JAKARTA, iNews.id - Menteri Sosial (Mensos) Saifullah Yusuf atau Gus Ipul mengungkapkan lebih dari 106.000 penderita penyakit kronis telah mereaktivasi kepesertaan Bantuan Iuran Jaminan Kesehatan (PBI JK) Badan Penyelenggara Jaminan Sosial (BPJS) Kesehatan. Jumlah itu dihimpun sepanjang 2026.
Hal itu diungkapkan Gus Ipul saat Rapat Kerja (Raker) bersama Komisi IX DPR di Kompleks Parlemen, Senayan, Jakarta Pusat, Rabu (15/4/2026). Dia mengungkapkan, pihaknya telah menonaktifkan 13,5 juta penerima manfaat PBI JK pada 2025.
"Jadi ada 13,5 juta yang kita nonaktifkan di tahun 2025. Sebanyak 106.000 lebih melakukan reaktivasi, sisanya berpindah segmen mandiri dan dibiayai oleh pemda. Ini yang tahun 2025," kata Gus Ipul.
Dari jumlah itu, dia mengatakan pihaknya telah mereaktivasi lebih dari 106.000 penderita katostropik dari penerima manfaat PBI JK sepanjang 2026. Dengan begitu, jumlah peserta PBI JK yang telah direaktivasi sebanyak 242.280 penerima manfaat.

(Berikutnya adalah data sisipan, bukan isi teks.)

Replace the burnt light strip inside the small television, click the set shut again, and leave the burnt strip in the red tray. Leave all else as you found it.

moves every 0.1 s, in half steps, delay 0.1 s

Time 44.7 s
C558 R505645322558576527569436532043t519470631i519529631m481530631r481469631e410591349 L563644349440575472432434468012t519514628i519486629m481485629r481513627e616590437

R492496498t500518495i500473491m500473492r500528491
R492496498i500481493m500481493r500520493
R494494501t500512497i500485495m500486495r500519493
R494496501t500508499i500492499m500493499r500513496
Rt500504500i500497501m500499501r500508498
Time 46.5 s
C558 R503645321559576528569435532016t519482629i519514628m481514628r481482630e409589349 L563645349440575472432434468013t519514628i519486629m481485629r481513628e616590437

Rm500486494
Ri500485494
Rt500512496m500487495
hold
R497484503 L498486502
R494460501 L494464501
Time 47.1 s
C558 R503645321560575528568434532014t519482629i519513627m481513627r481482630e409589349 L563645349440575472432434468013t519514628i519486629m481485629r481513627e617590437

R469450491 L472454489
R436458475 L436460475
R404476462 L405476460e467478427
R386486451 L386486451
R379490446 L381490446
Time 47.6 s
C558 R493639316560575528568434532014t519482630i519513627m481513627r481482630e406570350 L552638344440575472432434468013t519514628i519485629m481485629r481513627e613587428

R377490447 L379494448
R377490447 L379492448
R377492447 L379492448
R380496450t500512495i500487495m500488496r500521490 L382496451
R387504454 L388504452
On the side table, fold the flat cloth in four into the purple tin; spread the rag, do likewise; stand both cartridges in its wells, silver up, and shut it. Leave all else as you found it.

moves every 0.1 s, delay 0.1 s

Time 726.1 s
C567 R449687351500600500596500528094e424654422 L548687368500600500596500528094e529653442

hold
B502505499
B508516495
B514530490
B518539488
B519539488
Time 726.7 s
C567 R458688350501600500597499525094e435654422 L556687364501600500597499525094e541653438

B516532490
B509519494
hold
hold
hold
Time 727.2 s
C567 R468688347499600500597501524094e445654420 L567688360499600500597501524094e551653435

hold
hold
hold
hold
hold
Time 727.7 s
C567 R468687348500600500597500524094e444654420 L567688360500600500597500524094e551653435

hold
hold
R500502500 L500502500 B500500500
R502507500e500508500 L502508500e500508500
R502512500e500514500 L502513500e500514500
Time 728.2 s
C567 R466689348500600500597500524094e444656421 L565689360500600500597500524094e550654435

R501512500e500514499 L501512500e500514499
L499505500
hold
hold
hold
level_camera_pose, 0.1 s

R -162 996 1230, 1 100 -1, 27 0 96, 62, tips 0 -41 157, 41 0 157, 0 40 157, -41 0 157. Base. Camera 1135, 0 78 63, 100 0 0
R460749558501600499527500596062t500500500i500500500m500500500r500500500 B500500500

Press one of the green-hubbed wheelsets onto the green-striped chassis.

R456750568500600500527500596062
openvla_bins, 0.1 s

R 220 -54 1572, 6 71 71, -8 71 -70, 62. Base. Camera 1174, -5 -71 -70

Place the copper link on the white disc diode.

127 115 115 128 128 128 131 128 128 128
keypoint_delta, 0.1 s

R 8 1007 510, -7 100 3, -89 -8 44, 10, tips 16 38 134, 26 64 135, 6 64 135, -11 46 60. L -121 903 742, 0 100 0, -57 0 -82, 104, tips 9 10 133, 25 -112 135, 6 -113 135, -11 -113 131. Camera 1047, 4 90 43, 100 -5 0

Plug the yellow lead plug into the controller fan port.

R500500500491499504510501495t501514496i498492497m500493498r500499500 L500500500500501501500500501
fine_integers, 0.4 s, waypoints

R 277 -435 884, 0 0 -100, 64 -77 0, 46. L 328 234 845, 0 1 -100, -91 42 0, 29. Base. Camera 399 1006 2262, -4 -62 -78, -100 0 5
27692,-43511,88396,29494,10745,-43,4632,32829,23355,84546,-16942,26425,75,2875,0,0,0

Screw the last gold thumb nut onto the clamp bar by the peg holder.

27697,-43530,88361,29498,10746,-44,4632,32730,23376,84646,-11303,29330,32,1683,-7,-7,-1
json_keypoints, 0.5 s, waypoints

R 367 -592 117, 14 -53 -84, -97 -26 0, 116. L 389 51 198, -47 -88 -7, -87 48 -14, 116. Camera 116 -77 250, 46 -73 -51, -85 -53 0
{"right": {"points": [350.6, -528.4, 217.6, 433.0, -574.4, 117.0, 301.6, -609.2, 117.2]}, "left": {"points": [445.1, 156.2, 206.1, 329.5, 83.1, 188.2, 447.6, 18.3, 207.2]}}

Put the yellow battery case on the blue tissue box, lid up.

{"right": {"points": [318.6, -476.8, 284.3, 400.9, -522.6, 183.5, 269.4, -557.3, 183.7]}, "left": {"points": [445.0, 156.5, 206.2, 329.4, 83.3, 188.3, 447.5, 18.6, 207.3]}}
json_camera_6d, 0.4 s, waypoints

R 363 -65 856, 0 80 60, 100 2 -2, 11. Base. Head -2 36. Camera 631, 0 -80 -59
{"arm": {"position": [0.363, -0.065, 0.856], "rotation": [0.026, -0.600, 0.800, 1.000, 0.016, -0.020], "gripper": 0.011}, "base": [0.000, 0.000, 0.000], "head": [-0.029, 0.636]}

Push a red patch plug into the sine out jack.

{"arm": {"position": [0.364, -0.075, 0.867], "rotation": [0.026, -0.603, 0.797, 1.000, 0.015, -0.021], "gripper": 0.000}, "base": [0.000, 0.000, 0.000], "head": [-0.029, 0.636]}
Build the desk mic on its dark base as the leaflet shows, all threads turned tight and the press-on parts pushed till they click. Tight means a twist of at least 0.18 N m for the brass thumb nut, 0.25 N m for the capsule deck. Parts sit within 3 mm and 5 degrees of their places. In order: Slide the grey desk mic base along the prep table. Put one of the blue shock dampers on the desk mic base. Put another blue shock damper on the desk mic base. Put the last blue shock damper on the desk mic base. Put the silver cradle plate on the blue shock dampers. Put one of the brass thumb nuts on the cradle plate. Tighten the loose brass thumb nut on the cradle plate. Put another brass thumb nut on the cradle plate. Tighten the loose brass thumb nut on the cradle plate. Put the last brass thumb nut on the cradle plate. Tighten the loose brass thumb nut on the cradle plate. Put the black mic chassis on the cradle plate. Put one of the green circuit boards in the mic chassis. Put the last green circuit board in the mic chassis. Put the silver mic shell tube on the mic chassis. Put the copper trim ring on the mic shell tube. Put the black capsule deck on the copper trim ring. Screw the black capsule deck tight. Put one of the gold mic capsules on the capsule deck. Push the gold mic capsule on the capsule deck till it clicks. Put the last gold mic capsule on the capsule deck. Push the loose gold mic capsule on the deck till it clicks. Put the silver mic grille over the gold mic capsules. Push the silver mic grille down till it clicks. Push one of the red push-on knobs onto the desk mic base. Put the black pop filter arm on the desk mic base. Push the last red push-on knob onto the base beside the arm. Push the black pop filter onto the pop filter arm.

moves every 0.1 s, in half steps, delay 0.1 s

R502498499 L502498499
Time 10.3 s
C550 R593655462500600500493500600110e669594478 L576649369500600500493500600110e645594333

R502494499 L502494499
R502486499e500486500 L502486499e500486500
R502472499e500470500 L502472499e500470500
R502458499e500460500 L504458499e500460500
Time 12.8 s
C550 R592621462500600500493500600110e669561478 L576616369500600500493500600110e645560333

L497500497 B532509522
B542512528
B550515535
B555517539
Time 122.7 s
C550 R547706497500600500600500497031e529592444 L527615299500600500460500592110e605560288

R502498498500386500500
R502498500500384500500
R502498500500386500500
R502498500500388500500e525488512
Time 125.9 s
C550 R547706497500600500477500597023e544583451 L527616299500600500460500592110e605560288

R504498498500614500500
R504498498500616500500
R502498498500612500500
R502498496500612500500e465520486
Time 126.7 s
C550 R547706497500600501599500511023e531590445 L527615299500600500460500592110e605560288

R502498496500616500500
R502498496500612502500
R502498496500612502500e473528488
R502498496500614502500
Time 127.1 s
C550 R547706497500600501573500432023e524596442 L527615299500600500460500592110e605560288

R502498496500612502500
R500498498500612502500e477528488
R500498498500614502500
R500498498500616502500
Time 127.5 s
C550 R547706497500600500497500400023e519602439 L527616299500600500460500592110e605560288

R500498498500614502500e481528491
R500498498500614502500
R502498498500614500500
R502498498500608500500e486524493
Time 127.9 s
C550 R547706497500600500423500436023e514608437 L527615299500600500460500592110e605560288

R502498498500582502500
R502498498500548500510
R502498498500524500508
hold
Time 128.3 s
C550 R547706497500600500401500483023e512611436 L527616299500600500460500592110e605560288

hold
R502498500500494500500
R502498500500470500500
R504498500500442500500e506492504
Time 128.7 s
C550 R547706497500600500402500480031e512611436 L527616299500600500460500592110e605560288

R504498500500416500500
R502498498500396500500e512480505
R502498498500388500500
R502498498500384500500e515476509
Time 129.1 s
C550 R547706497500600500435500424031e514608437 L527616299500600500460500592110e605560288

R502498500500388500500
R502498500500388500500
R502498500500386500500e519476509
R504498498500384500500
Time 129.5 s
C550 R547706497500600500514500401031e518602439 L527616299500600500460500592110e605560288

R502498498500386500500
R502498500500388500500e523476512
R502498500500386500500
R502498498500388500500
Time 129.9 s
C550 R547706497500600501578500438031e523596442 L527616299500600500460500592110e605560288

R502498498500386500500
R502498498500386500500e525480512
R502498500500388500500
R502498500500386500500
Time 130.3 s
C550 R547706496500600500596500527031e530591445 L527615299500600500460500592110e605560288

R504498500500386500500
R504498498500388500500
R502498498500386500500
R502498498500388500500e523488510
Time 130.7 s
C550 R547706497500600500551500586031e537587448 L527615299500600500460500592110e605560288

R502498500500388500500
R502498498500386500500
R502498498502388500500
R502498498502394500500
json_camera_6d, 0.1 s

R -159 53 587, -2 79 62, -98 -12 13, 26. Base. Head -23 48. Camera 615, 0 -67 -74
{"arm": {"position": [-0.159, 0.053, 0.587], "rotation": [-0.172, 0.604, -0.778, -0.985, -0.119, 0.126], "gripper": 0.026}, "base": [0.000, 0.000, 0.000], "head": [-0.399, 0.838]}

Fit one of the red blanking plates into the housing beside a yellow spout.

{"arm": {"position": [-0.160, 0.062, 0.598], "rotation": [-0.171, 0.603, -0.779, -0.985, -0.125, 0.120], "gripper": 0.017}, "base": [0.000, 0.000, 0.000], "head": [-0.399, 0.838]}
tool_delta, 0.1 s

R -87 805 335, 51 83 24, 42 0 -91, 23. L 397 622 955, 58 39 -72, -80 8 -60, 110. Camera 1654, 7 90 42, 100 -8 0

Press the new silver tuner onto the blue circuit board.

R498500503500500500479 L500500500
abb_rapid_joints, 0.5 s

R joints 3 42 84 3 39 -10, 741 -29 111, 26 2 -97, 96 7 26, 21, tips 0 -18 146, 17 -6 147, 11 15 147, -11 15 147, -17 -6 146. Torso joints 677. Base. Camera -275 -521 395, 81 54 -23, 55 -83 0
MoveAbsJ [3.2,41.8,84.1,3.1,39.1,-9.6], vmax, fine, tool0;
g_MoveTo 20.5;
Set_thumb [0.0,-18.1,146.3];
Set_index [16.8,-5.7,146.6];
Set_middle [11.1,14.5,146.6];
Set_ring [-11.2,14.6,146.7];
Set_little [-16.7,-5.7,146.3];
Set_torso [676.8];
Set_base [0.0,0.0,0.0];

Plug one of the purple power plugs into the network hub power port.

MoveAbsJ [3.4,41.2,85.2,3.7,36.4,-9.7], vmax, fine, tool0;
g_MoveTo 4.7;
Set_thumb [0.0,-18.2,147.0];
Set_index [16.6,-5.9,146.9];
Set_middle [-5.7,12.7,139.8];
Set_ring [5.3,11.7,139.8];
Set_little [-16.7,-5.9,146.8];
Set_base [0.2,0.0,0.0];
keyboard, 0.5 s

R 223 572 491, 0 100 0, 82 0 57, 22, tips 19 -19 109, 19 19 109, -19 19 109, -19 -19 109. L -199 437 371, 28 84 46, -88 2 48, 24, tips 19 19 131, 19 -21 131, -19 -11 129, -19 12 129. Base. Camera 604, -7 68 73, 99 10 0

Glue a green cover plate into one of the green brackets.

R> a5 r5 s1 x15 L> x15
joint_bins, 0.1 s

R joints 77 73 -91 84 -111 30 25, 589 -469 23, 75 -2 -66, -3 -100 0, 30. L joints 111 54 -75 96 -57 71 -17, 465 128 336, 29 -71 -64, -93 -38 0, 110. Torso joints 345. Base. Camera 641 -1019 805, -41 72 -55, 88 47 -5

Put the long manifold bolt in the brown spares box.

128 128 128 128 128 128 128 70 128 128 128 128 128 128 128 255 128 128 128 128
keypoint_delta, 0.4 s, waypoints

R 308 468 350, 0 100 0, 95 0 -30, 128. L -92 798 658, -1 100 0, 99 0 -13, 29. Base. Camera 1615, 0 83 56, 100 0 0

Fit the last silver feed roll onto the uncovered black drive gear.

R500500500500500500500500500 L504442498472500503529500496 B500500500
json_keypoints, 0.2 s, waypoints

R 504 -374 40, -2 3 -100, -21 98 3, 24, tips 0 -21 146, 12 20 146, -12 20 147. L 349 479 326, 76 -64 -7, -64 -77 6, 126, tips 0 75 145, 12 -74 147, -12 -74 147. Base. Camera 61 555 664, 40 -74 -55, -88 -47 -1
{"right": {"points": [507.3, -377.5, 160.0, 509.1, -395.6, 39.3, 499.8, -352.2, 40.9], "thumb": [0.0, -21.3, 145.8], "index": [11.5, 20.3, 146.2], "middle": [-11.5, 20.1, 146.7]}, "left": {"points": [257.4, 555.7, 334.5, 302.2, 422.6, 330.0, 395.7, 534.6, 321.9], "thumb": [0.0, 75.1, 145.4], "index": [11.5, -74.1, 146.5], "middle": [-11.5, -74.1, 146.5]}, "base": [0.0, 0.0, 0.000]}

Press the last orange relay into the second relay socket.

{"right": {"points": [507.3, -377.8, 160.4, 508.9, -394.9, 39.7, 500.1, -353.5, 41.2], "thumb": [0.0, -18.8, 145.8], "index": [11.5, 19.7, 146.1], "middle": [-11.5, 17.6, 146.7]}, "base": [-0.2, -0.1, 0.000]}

"Pada awal tahun 2006 ini, dari 11 juta yang dinonaktifkan, 106.153 penderita katastropik telah direaktivasi otomatis, Sehingga total reaktivasi Januari sampai Maret tahun 2026 sebanyak 242.280 penerima manfaat. Mereka melakukan reaktivasi sebagai peserta PBI JK," ujar Gus Ipul.